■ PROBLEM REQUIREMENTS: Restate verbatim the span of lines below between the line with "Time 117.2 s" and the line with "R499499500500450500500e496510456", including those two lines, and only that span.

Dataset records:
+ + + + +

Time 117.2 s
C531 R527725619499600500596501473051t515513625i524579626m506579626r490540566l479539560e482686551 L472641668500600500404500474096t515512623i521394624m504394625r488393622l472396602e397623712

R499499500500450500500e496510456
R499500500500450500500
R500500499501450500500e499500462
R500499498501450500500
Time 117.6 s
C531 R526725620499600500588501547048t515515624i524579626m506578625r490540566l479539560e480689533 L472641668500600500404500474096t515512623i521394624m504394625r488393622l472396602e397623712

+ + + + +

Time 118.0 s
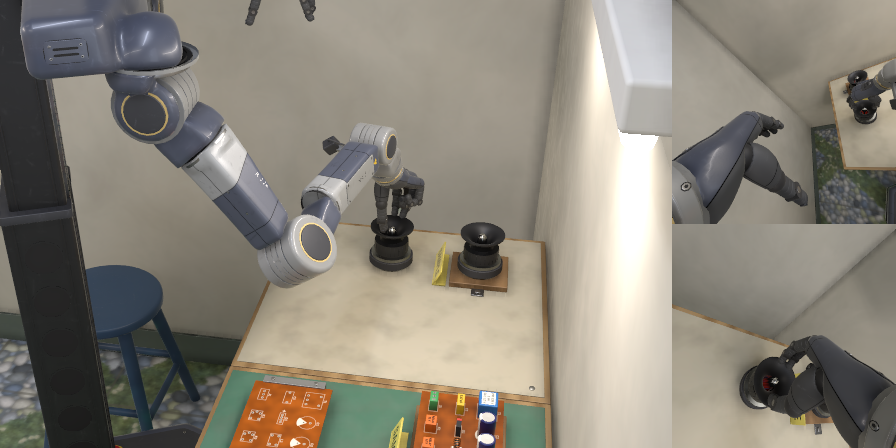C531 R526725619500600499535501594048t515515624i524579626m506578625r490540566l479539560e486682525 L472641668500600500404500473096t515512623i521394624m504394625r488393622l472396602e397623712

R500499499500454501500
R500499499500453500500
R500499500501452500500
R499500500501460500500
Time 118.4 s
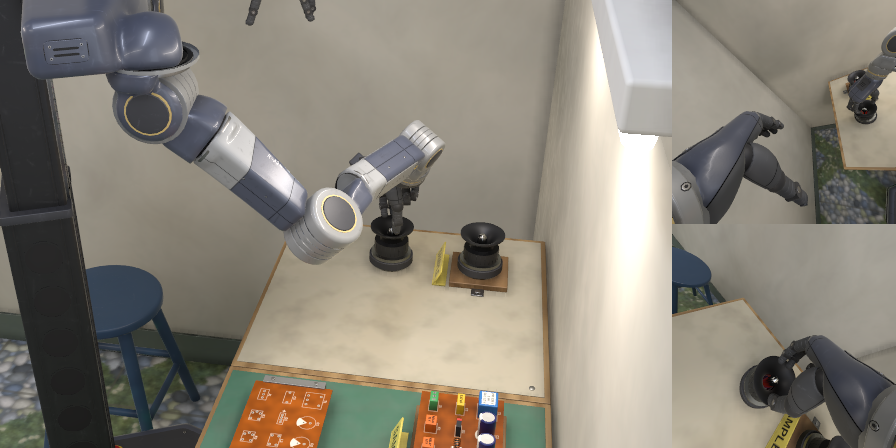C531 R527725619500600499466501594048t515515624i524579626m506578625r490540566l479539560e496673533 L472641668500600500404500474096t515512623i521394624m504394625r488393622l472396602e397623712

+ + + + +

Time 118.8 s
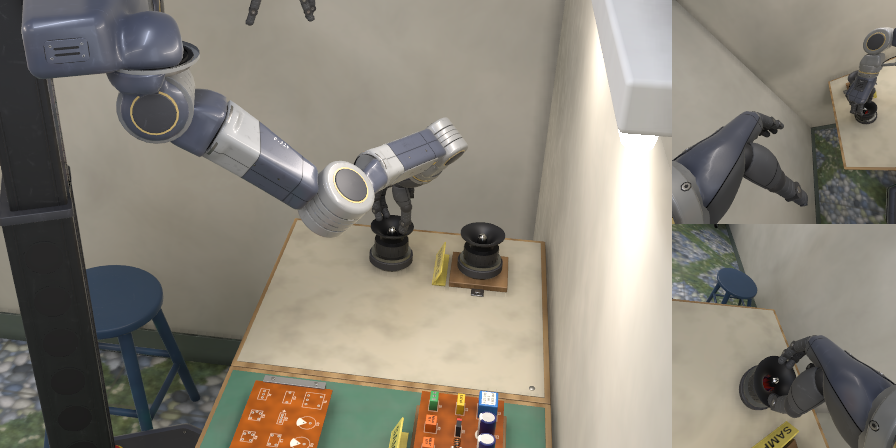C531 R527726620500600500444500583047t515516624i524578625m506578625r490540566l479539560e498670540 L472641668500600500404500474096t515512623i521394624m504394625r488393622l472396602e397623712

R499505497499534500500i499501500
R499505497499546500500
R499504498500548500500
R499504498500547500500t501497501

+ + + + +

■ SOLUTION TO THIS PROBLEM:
Time 117.2 s
C531 R527725619499600500596501473051t515513625i524579626m506579626r490540566l479539560e482686551 L472641668500600500404500474096t515512623i521394624m504394625r488393622l472396602e397623712

R499499500500450500500e496510456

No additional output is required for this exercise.